Hey folks. Today I'm going to generate some monthly datasets for a few WikiProjects

  • WikiProject Chicago
  • WikiProject Michigan
  • WikiProject Oregon

So, my past queries assumed that only one template was used. This isn't true. There are many redirected template names that can be included on talk pages. For example, Military history has a lot.

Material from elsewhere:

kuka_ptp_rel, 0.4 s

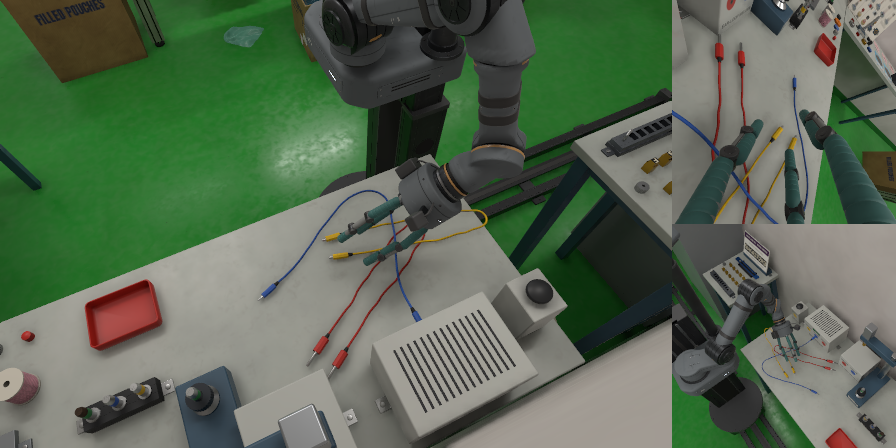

> select page.page_title from pagelinks INNER JOIN page ON page_id = pl_from WHERE pl_namespace = 10 and pl_title = "WikiProject_Military_history" AND pl_from_namespace = 10 AND page.page_is_redirect;
+------------------------------+
| page_title                   |
+------------------------------+
| WikiProject_Military_History |
| WPCAS                        |
| WikiProject_Colditz          |
| MILHIST                      |
| Milhist                      |
| WP_Military_History          |
| WikiProject_MILHIST          |
| WikiProject_War              |
| WP_Military_history          |
| WPMILHIST                    |
| WPMilhist                    |
| MilHist                      |
| Mil_Hist                     |
| WPMH                         |
| WP_Mil                       |
| Military_history             |
| WPMIL                        |
+------------------------------+
17 rows in set (0.00 sec)

So in order to account for that, I'm going to change the querying strategy to pull in all of these templates too.

SELECT
  monthly_aq.timestamp AS month,
  SUM(weighted_sum) AS weighted_sum,
  SUM(LOG(weighted_sum)) AS weighted_log_sum,
  SUM(prediction = "Stub") AS stub_n,
  SUM(prediction = "Start") AS start_n,
  SUM(prediction = "C") AS c_n,
  SUM(prediction = "B") AS b_n,
  SUM(prediction = "GA") AS ga_n,
  SUM(prediction = "FA") AS fa_n,
  COUNT(*) AS n
FROM page AS talk
INNER JOIN page AS article ON
  talk.page_title = article.page_title AND
  article.page_namespace = 0
INNER JOIN templatelinks ON
  tl_from = talk.page_id
INNER JOIN staging.enwiki_monthly_aq AS monthly_aq ON
  article.page_id = monthly_aq.page_id
WHERE
  talk.page_namespace = 1 AND
  tl_namespace = 10 AND
  (
    tl_title = @WP_TEMPLATE OR 
    tl_title IN (
      SELECT page.page_title 
      FROM pagelinks 
      INNER JOIN page ON page_id = pl_from 
      WHERE 
        pl_namespace = 10 AND 
        pl_title = @WP_TEMPLATE AND 
        pl_from_namespace = 10 AND 
        page.page_is_redirect
    )
  )
GROUP BY month;

The hard part is that I need to manually do a bit of work to find the right template for a specific WikiProject. My strategy right now is just to go to a page that would *obviously* be classified by the target WikiProject, find out what template is used and check to see if it redirects me to a "main" template and then use that.

E.g.

Alright. Now I'm generating some datasets. --EpochFail (talk) 16:48, 17 February 2017 (UTC)[reply]